The GetUnitsLeft Function
Here’s the function mentioned earlier that determines how many units of a particular book are left.
- Function GetUnitsLeft(SheetName As String) As Long
The name of the query sheet is passed as SheetName to the function. The function returns a value of the Long integer type.
- Dim FoundString As String
As in the GetRank function, FoundString will contain the value in the cell we’re looking for.
- Dim StartPos As Integer, StopPos As Integer
StartPos and StopPos have the same purposes that they have in GetRank: to bracket the value you want to return to the main procedure.
- GetUnitsLeft = -1
Start out by assigning a default value to the function.
- Sheets(SheetName).Activate
Activate the query sheet.
- On Error GoTo Nodata
Establish an error handler: go to the Nodata label in the event of a runtime error.
Cells.Find(What:="left in stock", LookIn:= xlFormulas, _ LookAt:=xlPart, SearchOrder:=xlByRows, SearchDirection:= _ xlNext, MatchCase:=False).Activate
Execute the Find method. In this case, where you are looking for the number of units in stock, there is a particular, invariant string value that locates the cell we’re after: "left in stock". Therefore, you don’t need to pass a different string to the procedure as an argument, depending on which book we’re querying.
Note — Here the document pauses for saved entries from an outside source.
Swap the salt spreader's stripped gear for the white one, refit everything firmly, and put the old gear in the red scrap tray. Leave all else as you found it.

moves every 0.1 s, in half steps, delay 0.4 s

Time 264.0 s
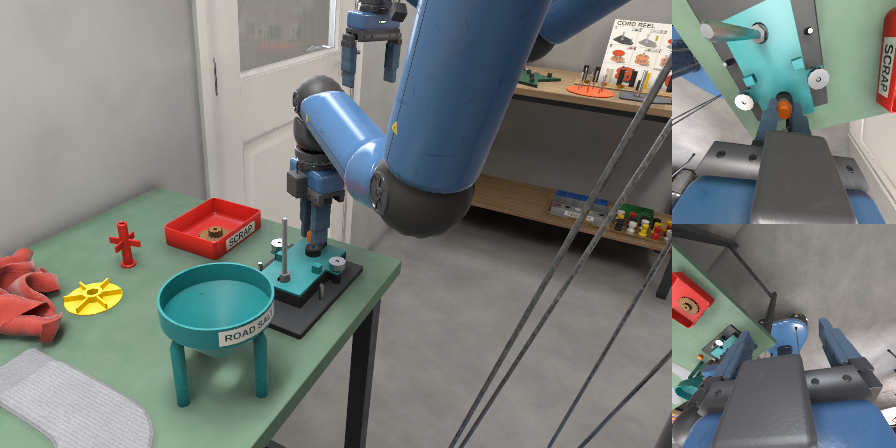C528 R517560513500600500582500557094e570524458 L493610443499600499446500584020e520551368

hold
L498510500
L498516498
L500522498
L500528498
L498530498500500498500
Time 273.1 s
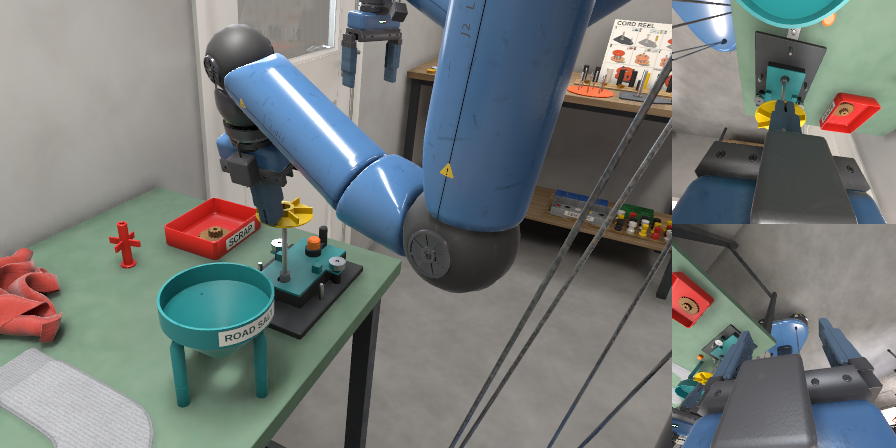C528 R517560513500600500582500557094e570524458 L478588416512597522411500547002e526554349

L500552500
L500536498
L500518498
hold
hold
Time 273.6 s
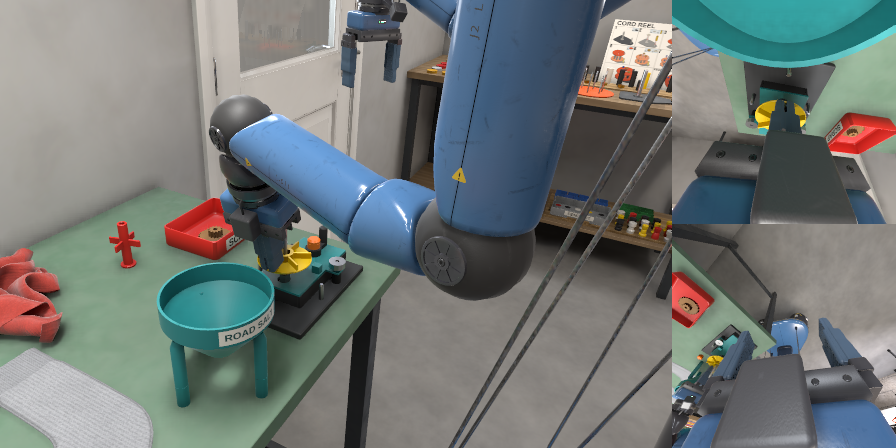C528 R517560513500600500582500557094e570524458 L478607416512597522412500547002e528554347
- FoundString = ActiveCell
The contents of the cell that Find found are assigned to the FoundString variable.
- StartPos = InStr(FoundString, "Only ") + 5
The InStr function returns the position in the searched string where "Only " starts. Therefore, add the five characters in "Only " to the result of InStr to locate the position where the number left in stock begins.
- StopPos = InStr(FoundString, " left in")
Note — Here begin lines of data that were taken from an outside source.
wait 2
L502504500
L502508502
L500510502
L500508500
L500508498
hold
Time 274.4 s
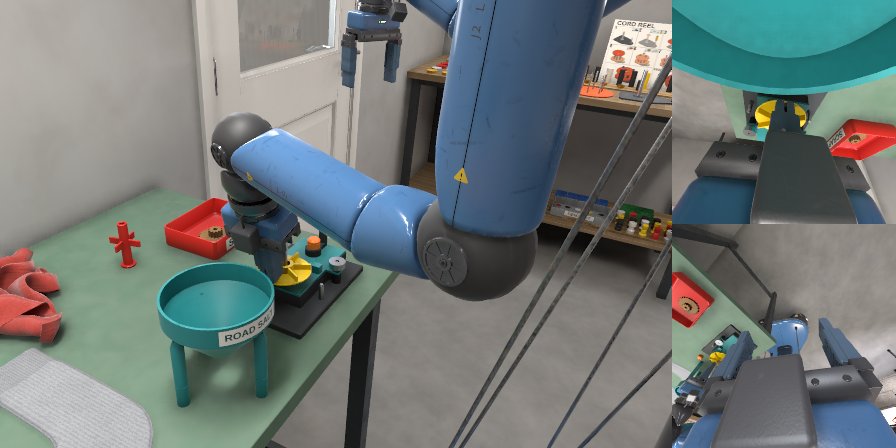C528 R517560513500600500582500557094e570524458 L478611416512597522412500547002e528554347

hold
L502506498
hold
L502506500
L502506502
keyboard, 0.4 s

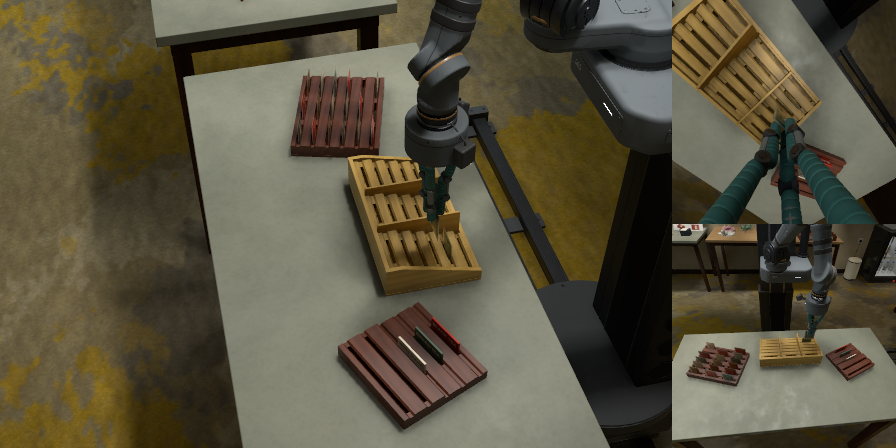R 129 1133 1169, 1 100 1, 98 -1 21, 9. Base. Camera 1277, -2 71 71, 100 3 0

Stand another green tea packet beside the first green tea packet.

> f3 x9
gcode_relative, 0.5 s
StopPos locates the position where " left in" begins.
- GetUnitsLeft = 1 * Mid(FoundString, StartPos, StopPos - StartPos)
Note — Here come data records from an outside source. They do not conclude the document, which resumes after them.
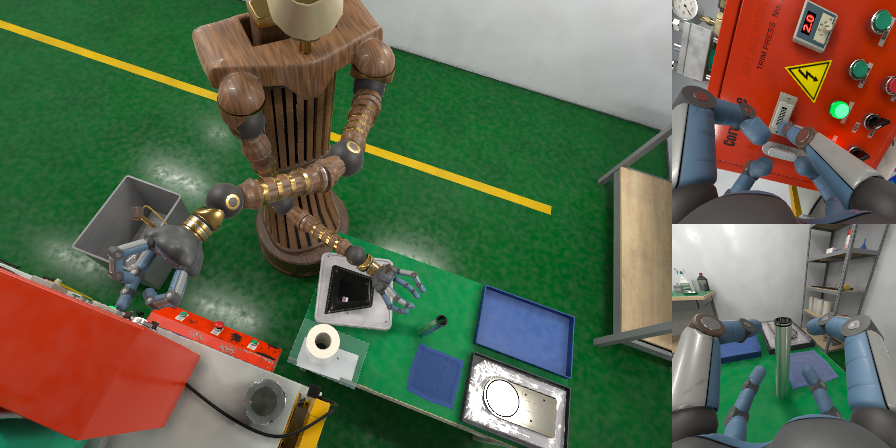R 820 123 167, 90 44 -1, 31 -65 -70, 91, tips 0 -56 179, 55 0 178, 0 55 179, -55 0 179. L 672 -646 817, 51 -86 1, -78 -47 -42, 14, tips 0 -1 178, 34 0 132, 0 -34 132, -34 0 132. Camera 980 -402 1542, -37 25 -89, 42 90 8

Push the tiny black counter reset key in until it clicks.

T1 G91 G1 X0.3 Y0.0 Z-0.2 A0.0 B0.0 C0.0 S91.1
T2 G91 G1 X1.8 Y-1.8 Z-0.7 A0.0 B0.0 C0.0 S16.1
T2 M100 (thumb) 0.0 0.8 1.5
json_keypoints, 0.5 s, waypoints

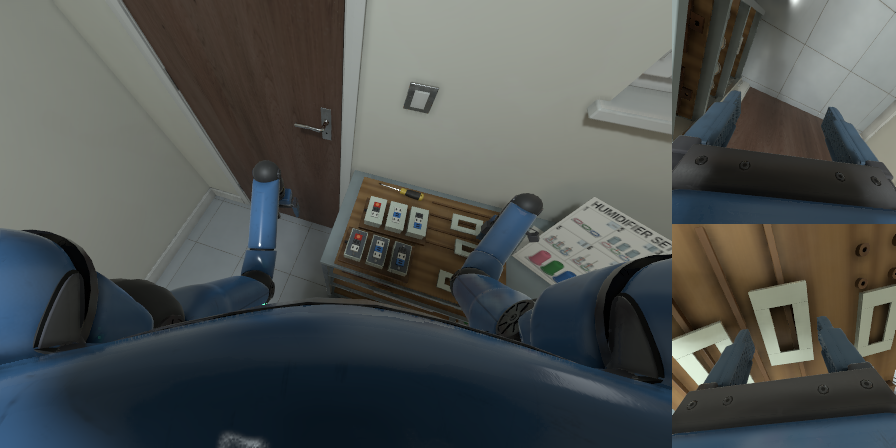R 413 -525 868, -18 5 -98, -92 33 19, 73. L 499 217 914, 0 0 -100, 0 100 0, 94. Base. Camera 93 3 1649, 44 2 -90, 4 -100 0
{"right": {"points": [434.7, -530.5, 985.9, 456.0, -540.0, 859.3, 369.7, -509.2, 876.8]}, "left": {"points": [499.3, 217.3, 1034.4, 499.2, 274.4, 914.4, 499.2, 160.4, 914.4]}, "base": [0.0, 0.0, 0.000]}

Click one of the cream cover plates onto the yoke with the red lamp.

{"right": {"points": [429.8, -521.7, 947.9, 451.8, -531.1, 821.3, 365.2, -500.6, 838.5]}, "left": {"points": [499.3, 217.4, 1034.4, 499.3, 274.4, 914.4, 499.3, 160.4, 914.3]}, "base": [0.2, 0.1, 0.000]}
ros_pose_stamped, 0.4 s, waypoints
Finally, look in FoundString starting at StartPos and use the Mid function to strip out as many characters as the difference between StopPos and StartPos. Multiply by 1 to convert the result from a text string to a number, and assign the result to the function.
- Exit Function
The Exit statement returns control to the calling statement. In case an error occurred, though, control has already passed to the Nodata label.
- Nodata:
More often than not the reorder point for a product has not been reached, and so an error usually occurs. When it does, control comes here and you simply end the function. Recall that you began by assigning the function the value of -1, so if the string you’re looking for could not be found then the function retains the value of -1 and passes that value back to the calling statement.
- End Function
The RefreshSheets Subroutine
This subroutine runs once for each query sheet. It’s called by the main GetNewData subroutine.
- Sub RefreshSheets(SheetName As String)
The name of the query sheet is passed as an argument.
- With ThisWorkbook.Sheets(SheetName)
A With block is initiated so that subsequent objects, properties, and methods that begin with a dot are taken to belong to the sheet named SheetName in ThisWorkbook.
- .Activate
The current query sheet is activated so that its query can be run.
- .Cells(1, 1).Select
Select cell A1. Earlier I recommended that you cause the queries to return their results beginning in cell A1. If you adopt that recommendation, you know that the query results include that cell A1 and that if you select it you’re able to refresh the query. (It’s necessary that a cell in the query results range be active for the refresh to take place.)
- Selection.QueryTable.Refresh BackgroundQuery:=False
Refresh the query. Set BackgroundQuery to False so that the code does not continue while the refresh is taking place.
End With End Sub
Terminate the With block and end the subroutine.